In the same fall term to fall term time period, in the same same university system, GeorgiaVIEW gained about 59,000 students (assumes 1/10th of 65,000 active user growth are instructors/designers). Its only 9x the system growth rate. It actually reflects a slowing in the growth rate for GeorgiaVIEW. Partly this is because we are fast approaching the number of potential users. Market penetration becomes more difficult when people are using it.

Fortunately, users will become more intelligent in their use over time. So, even though the number of users may plateau, because each user will use the system more, the amount of use will continue to increase.

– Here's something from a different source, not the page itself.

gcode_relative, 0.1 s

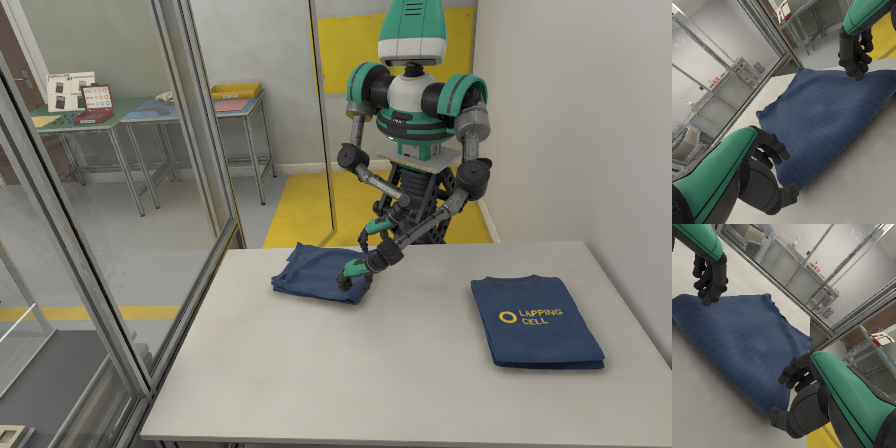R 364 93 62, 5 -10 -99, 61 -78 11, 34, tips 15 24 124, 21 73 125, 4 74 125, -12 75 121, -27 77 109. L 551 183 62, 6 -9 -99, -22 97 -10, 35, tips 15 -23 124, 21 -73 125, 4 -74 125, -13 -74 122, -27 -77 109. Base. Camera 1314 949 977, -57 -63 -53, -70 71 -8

Unfortunately, another DBA and I consider the number of users a more or less uninformative statistic. It looks good in news papers as its something the general public probably understands. Other numbers mean more for us:

  1. Hits – The count of items downloaded from the web servers. We often use hits as a measure of user activity. Unfortunately, we are only collecting this at the daily or monthly values.
  2. Who Is Online (Total / Active) – SQL pulls from the WIO table a count of all the rows (Total) and those whose time in the table is recent (Active). Both have issues… For example, users failing to logout and inflate the total. Active has weird spikes which suggests to me these tables are reaped every 1/2 hour or so.
  3. Storage – Amount of information stored by the users. For example, our storage growth is 2.23 times the previous year (slowing down from 2.25). The number of new users has largely slowed, but the amount of storage staying fairly consistent means to me the users are doing more with the system.

Amy’s presentation at BbWorld 2007 on capacity planning is a much more authoritative approach than this blog post.